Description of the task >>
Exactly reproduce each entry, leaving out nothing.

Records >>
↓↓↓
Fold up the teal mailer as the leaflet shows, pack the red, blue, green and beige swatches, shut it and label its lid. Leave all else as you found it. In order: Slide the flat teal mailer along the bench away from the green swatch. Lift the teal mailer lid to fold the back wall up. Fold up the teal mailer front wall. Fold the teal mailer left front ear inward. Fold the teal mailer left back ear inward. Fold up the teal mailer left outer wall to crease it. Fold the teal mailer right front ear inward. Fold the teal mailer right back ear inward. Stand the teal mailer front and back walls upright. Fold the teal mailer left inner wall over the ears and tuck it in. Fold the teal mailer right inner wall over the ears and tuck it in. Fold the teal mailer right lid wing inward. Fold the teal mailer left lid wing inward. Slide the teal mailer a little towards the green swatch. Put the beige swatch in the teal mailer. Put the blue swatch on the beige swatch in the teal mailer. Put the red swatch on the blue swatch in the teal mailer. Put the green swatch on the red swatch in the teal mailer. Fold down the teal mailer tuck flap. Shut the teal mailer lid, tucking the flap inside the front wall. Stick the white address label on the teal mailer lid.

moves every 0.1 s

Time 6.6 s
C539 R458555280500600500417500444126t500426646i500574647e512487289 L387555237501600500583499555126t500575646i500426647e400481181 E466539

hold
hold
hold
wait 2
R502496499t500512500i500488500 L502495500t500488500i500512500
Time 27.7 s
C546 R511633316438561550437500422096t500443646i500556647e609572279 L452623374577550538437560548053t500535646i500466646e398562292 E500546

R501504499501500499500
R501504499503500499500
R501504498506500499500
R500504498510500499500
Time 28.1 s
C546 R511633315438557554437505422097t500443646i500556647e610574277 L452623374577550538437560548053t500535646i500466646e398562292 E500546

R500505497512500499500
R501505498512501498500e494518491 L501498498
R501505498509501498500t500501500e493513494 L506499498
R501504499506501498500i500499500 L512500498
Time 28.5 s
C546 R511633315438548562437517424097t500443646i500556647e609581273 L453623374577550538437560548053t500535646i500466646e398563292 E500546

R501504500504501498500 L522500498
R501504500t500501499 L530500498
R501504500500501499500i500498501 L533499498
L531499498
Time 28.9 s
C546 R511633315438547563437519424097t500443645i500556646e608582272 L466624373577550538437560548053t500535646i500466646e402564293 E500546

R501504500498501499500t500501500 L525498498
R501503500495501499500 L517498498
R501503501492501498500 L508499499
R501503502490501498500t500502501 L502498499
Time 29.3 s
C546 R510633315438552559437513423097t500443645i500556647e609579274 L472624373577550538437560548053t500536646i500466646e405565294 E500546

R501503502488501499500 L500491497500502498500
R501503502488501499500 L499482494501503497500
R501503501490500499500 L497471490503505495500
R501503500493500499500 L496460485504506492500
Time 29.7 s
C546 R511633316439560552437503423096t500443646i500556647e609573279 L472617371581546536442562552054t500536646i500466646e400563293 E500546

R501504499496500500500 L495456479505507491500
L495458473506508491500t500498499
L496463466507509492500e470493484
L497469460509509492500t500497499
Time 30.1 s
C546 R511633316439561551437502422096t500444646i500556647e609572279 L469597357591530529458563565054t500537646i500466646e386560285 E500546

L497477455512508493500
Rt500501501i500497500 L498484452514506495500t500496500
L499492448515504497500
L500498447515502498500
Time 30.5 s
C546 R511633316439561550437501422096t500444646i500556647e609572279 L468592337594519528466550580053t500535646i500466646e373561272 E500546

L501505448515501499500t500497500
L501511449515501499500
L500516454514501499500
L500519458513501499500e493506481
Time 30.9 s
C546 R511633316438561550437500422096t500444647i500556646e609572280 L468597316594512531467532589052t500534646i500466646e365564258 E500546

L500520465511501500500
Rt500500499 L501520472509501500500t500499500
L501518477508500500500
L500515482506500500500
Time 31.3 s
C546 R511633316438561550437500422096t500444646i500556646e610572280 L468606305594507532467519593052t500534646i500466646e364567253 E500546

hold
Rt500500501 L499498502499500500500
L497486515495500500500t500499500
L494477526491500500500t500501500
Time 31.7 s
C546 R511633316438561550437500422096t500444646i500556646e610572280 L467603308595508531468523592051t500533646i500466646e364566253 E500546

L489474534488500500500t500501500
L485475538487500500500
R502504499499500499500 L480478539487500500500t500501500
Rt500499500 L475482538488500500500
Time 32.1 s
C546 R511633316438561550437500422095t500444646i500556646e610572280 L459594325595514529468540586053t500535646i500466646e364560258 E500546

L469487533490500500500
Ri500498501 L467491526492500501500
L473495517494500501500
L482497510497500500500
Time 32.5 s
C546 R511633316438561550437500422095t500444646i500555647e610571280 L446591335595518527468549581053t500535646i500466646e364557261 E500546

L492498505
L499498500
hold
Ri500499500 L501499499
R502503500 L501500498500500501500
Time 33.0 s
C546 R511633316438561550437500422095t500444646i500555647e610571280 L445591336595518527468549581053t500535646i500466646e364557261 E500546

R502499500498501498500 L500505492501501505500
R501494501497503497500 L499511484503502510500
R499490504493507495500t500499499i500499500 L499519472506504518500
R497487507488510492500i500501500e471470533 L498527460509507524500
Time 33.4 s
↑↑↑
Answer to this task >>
Fold up the teal mailer as the leaflet shows, pack the red, blue, green and beige swatches, shut it and label its lid. Leave all else as you found it. In order: Slide the flat teal mailer along the bench away from the green swatch. Lift the teal mailer lid to fold the back wall up. Fold up the teal mailer front wall. Fold the teal mailer left front ear inward. Fold the teal mailer left back ear inward. Fold up the teal mailer left outer wall to crease it. Fold the teal mailer right front ear inward. Fold the teal mailer right back ear inward. Stand the teal mailer front and back walls upright. Fold the teal mailer left inner wall over the ears and tuck it in. Fold the teal mailer right inner wall over the ears and tuck it in. Fold the teal mailer right lid wing inward. Fold the teal mailer left lid wing inward. Slide the teal mailer a little towards the green swatch. Put the beige swatch in the teal mailer. Put the blue swatch on the beige swatch in the teal mailer. Put the red swatch on the blue swatch in the teal mailer. Put the green swatch on the red swatch in the teal mailer. Fold down the teal mailer tuck flap. Shut the teal mailer lid, tucking the flap inside the front wall. Stick the white address label on the teal mailer lid.

moves every 0.1 s

Time 6.6 s
C539 R458555280500600500417500444126t500426646i500574647e512487289 L387555237501600500583499555126t500575646i500426647e400481181 E466539

hold
hold
hold
wait 2
R502496499t500512500i500488500 L502495500t500488500i500512500
Time 27.7 s
C546 R511633316438561550437500422096t500443646i500556647e609572279 L452623374577550538437560548053t500535646i500466646e398562292 E500546

R501504499501500499500
R501504499503500499500
R501504498506500499500
R500504498510500499500
Time 28.1 s
C546 R511633315438557554437505422097t500443646i500556647e610574277 L452623374577550538437560548053t500535646i500466646e398562292 E500546

R500505497512500499500
R501505498512501498500e494518491 L501498498
R501505498509501498500t500501500e493513494 L506499498
R501504499506501498500i500499500 L512500498
Time 28.5 s
C546 R511633315438548562437517424097t500443646i500556647e609581273 L453623374577550538437560548053t500535646i500466646e398563292 E500546

R501504500504501498500 L522500498
R501504500t500501499 L530500498
R501504500500501499500i500498501 L533499498
L531499498
Time 28.9 s
C546 R511633315438547563437519424097t500443645i500556646e608582272 L466624373577550538437560548053t500535646i500466646e402564293 E500546

R501504500498501499500t500501500 L525498498
R501503500495501499500 L517498498
R501503501492501498500 L508499499
R501503502490501498500t500502501 L502498499
Time 29.3 s
C546 R510633315438552559437513423097t500443645i500556647e609579274 L472624373577550538437560548053t500536646i500466646e405565294 E500546

R501503502488501499500 L500491497500502498500
R501503502488501499500 L499482494501503497500
R501503501490500499500 L497471490503505495500
R501503500493500499500 L496460485504506492500
Time 29.7 s
C546 R511633316439560552437503423096t500443646i500556647e609573279 L472617371581546536442562552054t500536646i500466646e400563293 E500546

R501504499496500500500 L495456479505507491500
L495458473506508491500t500498499
L496463466507509492500e470493484
L497469460509509492500t500497499
Time 30.1 s
C546 R511633316439561551437502422096t500444646i500556647e609572279 L469597357591530529458563565054t500537646i500466646e386560285 E500546

L497477455512508493500
Rt500501501i500497500 L498484452514506495500t500496500
L499492448515504497500
L500498447515502498500
Time 30.5 s
C546 R511633316439561550437501422096t500444646i500556647e609572279 L468592337594519528466550580053t500535646i500466646e373561272 E500546

L501505448515501499500t500497500
L501511449515501499500
L500516454514501499500
L500519458513501499500e493506481
Time 30.9 s
C546 R511633316438561550437500422096t500444647i500556646e609572280 L468597316594512531467532589052t500534646i500466646e365564258 E500546

L500520465511501500500
Rt500500499 L501520472509501500500t500499500
L501518477508500500500
L500515482506500500500
Time 31.3 s
C546 R511633316438561550437500422096t500444646i500556646e610572280 L468606305594507532467519593052t500534646i500466646e364567253 E500546

hold
Rt500500501 L499498502499500500500
L497486515495500500500t500499500
L494477526491500500500t500501500
Time 31.7 s
C546 R511633316438561550437500422096t500444646i500556646e610572280 L467603308595508531468523592051t500533646i500466646e364566253 E500546

L489474534488500500500t500501500
L485475538487500500500
R502504499499500499500 L480478539487500500500t500501500
Rt500499500 L475482538488500500500
Time 32.1 s
C546 R511633316438561550437500422095t500444646i500556646e610572280 L459594325595514529468540586053t500535646i500466646e364560258 E500546

L469487533490500500500
Ri500498501 L467491526492500501500
L473495517494500501500
L482497510497500500500
Time 32.5 s
C546 R511633316438561550437500422095t500444646i500555647e610571280 L446591335595518527468549581053t500535646i500466646e364557261 E500546

L492498505
L499498500
hold
Ri500499500 L501499499
R502503500 L501500498500500501500
Time 33.0 s
C546 R511633316438561550437500422095t500444646i500555647e610571280 L445591336595518527468549581053t500535646i500466646e364557261 E500546

R502499500498501498500 L500505492501501505500
R501494501497503497500 L499511484503502510500
R499490504493507495500t500499499i500499500 L499519472506504518500
R497487507488510492500i500501500e471470533 L498527460509507524500
Time 33.4 s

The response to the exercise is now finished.